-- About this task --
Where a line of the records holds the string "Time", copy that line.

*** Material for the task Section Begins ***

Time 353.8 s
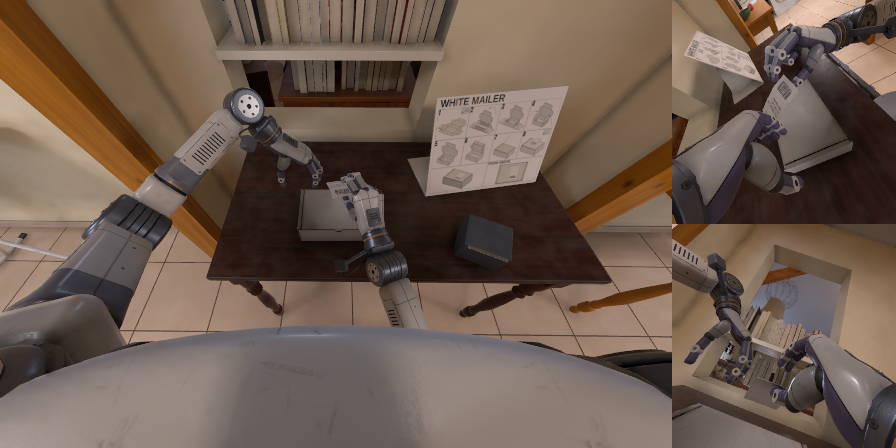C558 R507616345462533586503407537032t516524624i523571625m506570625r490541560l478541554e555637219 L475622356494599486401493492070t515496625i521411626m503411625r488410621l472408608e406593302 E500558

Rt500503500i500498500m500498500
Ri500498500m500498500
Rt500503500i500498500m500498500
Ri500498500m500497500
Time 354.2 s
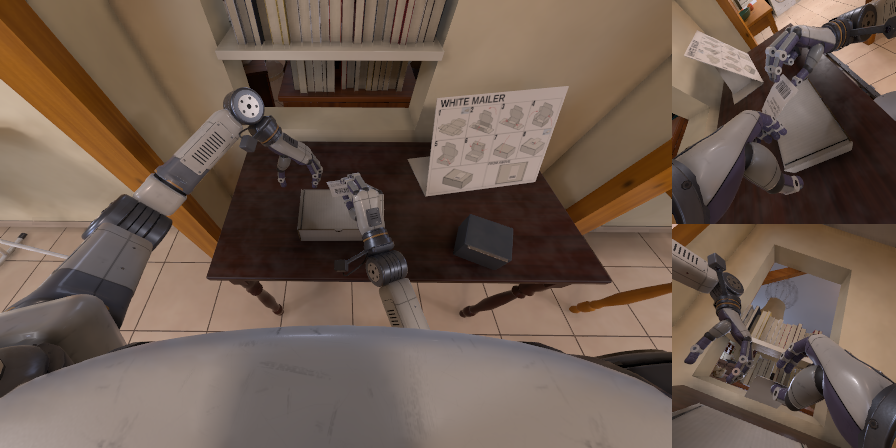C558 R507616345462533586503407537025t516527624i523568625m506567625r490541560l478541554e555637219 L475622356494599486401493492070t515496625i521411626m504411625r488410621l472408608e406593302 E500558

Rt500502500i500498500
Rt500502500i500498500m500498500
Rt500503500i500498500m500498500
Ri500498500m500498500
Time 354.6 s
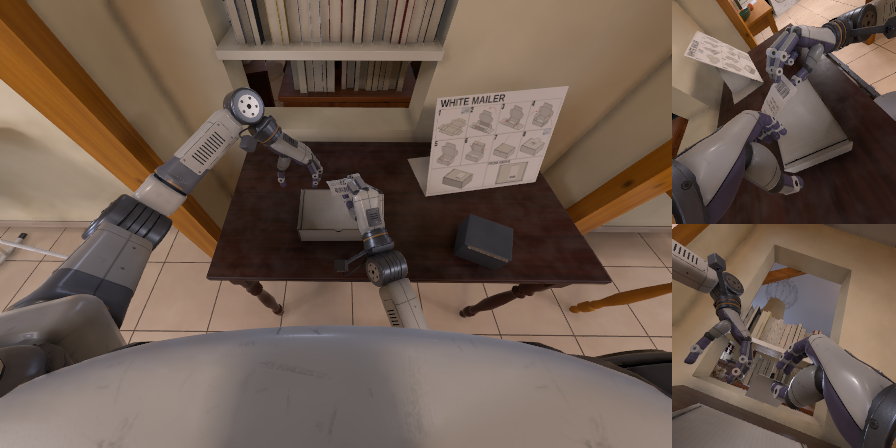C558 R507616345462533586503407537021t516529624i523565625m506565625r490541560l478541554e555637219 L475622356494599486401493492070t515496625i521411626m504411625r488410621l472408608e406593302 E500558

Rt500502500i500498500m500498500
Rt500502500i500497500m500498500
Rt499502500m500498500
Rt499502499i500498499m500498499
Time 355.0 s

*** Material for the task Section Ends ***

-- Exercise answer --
Time 353.8 s
Time 354.2 s
Time 354.6 s
Time 355.0 s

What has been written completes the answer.